Una fiaba serve ormai più agli adulti che ai bambini, per dimenticare per qualche ora le miserie che ci assillano.
A questo e’ servito il torneo di tennis di Wimbledon dove è andata in scena la abdicazione del vecchio re e l’ascesa al trono del principe aspirante.
Non poteva esserci cornice più adatta per far apparire una deposizione simile ad un tea party.
Il Circolo è più inglese e tradizionalista di Buckingham palace.
Il rito obbligatorio sono le fragole con la panna, oltre a sorseggiare champagne sugli spalti.
Altroché la guerra in Ucraina! Tanto è vero che due teste di serie erano russi.
Il tennis in tutto il mondo si gioca o sulla terra rossa o su cemento e materiali sintetici ma l’esame di maturità per un aspirante campione può avvenire solo li’, sull’erba, una volta all’anno.
Verde e bianco sono i soli colori ammessi. Qui scopri come siano eleganti i giocatori in total white (normalmente vestono come in discoteca perché così vuole lo sponsor).
Qui si è firmata la resa incondizionata del grande Djokovic che era per niente consenziente.
L’hanno definito un “golpe” ma rispetto al golpe aveva due contraddizioni: era annunciatissimo e si è svolto tra l’esultanza del popolo.
Cede le armi l’ultimo dei tre moschettieri che hanno monopolizzato la disciplina per vent’anni.
C’è’ stata una sfortunata generazione di tennisti che ha potuto, nei tornei, ambire al massimo alle semifinali perché la finale era per definizione riservata a due dei tre.
Hanno atteso questo momento con infinita pazienza e si vedono improvvisamente arrivare tre/quattro ventenni superdotati (che dureranno una decina d’anni).
Lo storico evento ha meritato la presenza di re Felipe di Spagna (a cui Alcaraz da del tu e tratta come un portafortuna) mentre nel “royal box“ (ci sarà sicuramente la royal toilet) era presente William e famiglia. Il bambino con una curiosa espressione da adulto e Kate esageratamente magra ed elegante.

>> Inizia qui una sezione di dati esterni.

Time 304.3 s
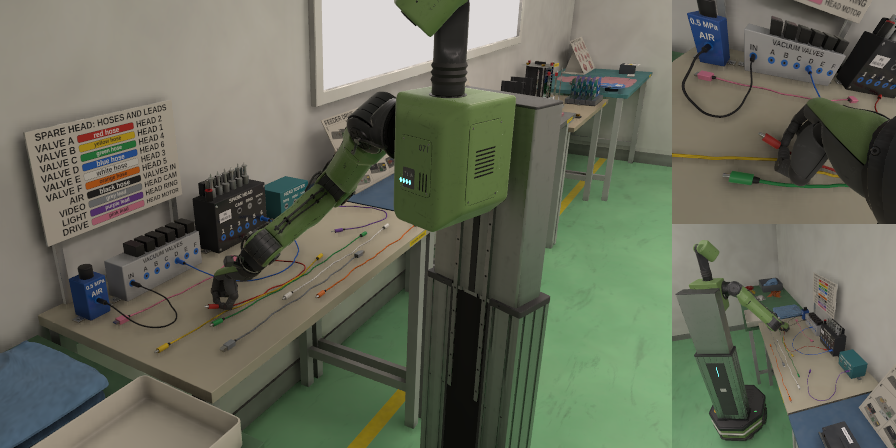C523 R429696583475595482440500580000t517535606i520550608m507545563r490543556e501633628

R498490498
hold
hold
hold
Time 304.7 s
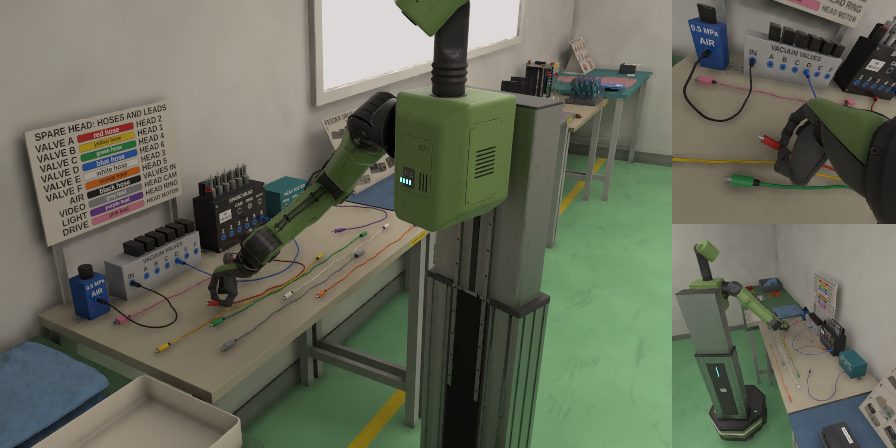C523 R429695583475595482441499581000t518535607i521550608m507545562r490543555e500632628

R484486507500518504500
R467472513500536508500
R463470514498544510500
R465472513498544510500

La quale al momento della premiazione, entrando sul campo, si è diretta verso il quarto dei raccattapalle (che è appositamente di colore) rivolgendogli una domanda. Cosa gli avrà chiesto?: “come sta la nonna”? (Il cerimoniale si informa prima).
Ed io che pensavo fosse stato Veltroni a inventare il politicamente corretto.

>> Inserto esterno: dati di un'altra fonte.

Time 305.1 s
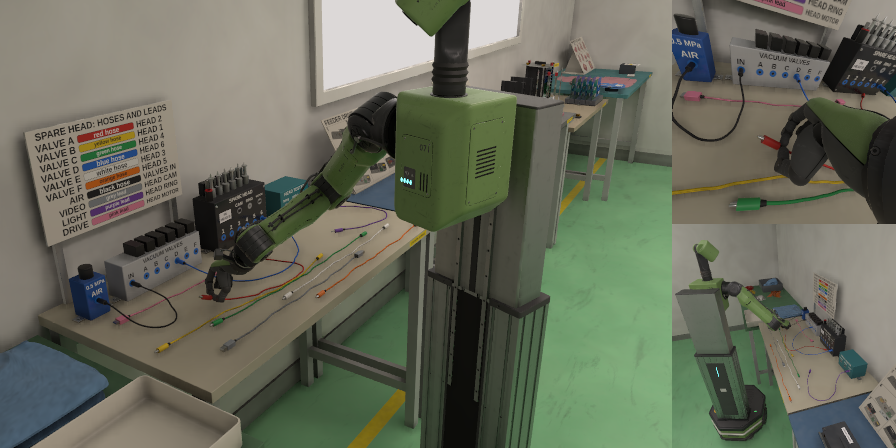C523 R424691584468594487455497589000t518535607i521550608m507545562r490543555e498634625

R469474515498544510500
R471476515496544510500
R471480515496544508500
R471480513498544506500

In molti casi, i campioni sono figli di atleti non straordinari (tanti padri e qualche madre) che per risarcimento, vendetta ed orgoglio avviano i pargoli al tennis.
Carlos, ad esempio, ha preso in mano la racchetta a tre anni. Bisogna provare grande solidarietà per questi figli d’arte, giacché i padri pretendono di allenarli e di costruire la loro carriera. Si rischia che invece di un divertimento giovanile si trovino a praticare un prematuro lavoro a tempio pieno, non retribuito.
Mentre Djokovic è tutto disciplina, calcolo, intelligenza, nulla lasciato al caso, lo spagnolo è un talento naturale, autentico e spontaneo (ovviamente smontato e riadattato pezzo per pezzo).
Il serbo giocando soffre (soprattutto per il tifo contrario), si censura, si colpevolizza, invece lo spagnolo si diverte, inventa, sperimenta.
Se dovessero affittare i campi in cui giocano, spenderebbero pochissimo; a loro servono non più dei dieci centimetri a cavallo delle righe.
La sostanza del tennis moderno è ormai la ricerca della perfezione.
Il “servizio” viaggia alla velocità di un bolide di formula uno. Lo “scambio” prevede una battaglia euclidea all’ultimo angolo. (Credo ci sia solo uno sport che rende più nevrastenici del tennis: è il golf).
Non a caso in tutti gli staff dei campionissimi è ormai presente, insieme al coach e alpreparatore tecnico, lo psicologo.